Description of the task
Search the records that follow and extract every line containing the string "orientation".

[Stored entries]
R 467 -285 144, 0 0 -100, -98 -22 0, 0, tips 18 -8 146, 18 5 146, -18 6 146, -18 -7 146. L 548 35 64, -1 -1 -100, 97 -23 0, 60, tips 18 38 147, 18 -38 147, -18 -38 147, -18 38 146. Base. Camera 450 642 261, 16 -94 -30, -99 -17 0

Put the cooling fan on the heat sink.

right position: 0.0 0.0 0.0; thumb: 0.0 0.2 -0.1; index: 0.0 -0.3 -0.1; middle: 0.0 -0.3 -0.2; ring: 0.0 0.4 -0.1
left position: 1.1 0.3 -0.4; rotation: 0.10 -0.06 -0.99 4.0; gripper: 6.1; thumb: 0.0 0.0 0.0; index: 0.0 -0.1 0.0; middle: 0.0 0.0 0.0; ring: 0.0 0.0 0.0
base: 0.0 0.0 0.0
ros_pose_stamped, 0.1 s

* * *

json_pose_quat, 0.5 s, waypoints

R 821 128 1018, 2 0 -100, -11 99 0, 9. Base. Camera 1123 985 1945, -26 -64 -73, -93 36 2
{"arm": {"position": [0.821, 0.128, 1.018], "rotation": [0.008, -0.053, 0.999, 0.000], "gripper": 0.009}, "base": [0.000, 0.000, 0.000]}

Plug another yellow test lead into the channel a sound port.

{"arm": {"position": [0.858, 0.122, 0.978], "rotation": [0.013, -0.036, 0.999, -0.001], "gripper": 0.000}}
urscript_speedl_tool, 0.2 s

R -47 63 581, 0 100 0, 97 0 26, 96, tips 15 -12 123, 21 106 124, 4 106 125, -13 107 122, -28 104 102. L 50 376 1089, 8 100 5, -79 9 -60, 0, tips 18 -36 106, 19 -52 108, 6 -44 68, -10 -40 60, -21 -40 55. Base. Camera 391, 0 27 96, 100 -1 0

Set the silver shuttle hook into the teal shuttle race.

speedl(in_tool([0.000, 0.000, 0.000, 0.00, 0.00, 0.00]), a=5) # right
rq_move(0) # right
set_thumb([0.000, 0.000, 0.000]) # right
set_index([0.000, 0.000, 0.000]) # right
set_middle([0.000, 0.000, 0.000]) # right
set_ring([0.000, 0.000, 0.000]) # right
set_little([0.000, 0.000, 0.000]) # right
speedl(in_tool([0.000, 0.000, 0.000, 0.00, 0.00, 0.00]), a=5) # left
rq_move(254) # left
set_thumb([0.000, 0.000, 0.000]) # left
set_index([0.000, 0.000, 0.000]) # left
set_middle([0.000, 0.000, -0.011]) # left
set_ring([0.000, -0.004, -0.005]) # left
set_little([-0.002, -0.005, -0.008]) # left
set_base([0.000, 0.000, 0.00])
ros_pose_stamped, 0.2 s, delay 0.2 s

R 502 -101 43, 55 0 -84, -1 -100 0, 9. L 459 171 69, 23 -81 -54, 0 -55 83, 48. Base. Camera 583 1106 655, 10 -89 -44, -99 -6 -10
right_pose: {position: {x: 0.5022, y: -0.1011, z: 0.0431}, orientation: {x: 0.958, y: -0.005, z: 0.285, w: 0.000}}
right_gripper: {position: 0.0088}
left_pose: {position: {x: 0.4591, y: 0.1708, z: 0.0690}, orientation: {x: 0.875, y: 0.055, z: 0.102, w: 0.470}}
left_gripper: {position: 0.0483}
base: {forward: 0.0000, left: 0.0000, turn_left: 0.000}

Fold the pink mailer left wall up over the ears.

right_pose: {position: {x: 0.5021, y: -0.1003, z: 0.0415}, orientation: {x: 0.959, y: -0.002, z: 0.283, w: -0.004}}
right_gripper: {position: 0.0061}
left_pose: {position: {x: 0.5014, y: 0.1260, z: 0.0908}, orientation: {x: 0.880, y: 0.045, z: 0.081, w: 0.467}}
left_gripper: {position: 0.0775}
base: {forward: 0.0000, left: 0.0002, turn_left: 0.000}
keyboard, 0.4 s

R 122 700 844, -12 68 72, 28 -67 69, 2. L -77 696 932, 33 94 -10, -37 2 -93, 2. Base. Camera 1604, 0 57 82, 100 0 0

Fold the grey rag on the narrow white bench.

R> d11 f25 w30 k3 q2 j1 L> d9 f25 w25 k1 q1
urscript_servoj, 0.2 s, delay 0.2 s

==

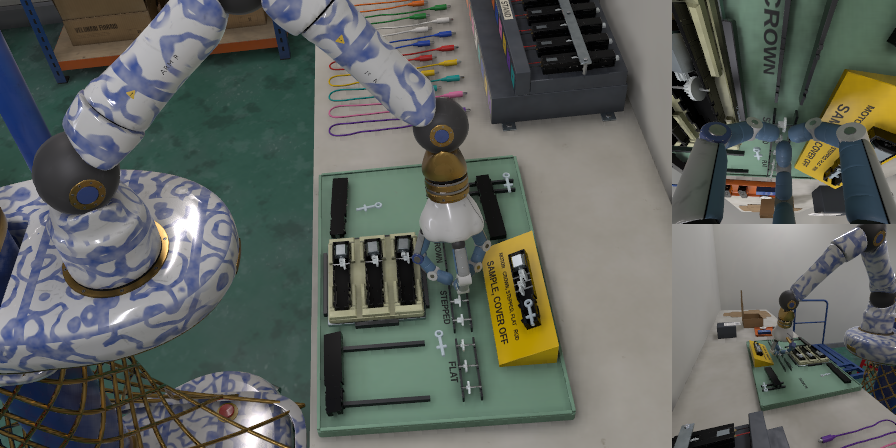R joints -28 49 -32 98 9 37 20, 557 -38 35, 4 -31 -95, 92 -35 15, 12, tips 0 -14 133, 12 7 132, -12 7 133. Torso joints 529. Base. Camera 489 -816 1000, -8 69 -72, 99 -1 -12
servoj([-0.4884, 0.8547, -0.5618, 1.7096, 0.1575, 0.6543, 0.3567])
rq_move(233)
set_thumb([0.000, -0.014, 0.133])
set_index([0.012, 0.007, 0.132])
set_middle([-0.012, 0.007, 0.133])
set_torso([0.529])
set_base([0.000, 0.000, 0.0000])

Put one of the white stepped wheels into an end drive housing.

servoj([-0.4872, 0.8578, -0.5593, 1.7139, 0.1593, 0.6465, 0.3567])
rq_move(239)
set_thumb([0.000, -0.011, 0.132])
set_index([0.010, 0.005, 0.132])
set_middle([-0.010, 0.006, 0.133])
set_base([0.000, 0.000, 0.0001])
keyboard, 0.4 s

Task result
right_pose: {position: {x: 0.5022, y: -0.1011, z: 0.0431}, orientation: {x: 0.958, y: -0.005, z: 0.285, w: 0.000}}
left_pose: {position: {x: 0.4591, y: 0.1708, z: 0.0690}, orientation: {x: 0.875, y: 0.055, z: 0.102, w: 0.470}}
right_pose: {position: {x: 0.5021, y: -0.1003, z: 0.0415}, orientation: {x: 0.959, y: -0.002, z: 0.283, w: -0.004}}
left_pose: {position: {x: 0.5014, y: 0.1260, z: 0.0908}, orientation: {x: 0.880, y: 0.045, z: 0.081, w: 0.467}}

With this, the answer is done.